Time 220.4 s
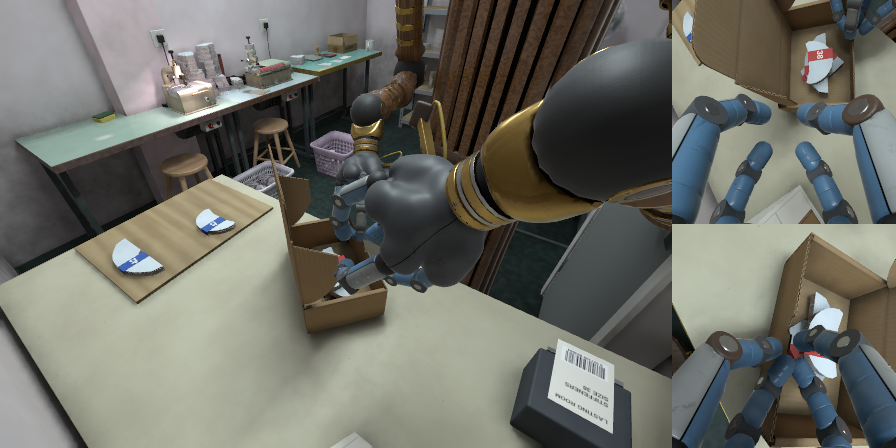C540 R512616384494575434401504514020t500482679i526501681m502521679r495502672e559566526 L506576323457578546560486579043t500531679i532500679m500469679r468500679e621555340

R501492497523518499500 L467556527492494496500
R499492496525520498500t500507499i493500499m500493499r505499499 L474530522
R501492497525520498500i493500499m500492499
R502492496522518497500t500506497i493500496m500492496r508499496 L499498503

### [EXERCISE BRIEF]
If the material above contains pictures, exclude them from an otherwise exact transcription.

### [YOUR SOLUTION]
Time 220.4 s
C540 R512616384494575434401504514020t500482679i526501681m502521679r495502672e559566526 L506576323457578546560486579043t500531679i532500679m500469679r468500679e621555340

R501492497523518499500 L467556527492494496500
R499492496525520498500t500507499i493500499m500493499r505499499 L474530522
R501492497525520498500i493500499m500492499
R502492496522518497500t500506497i493500496m500492496r508499496 L499498503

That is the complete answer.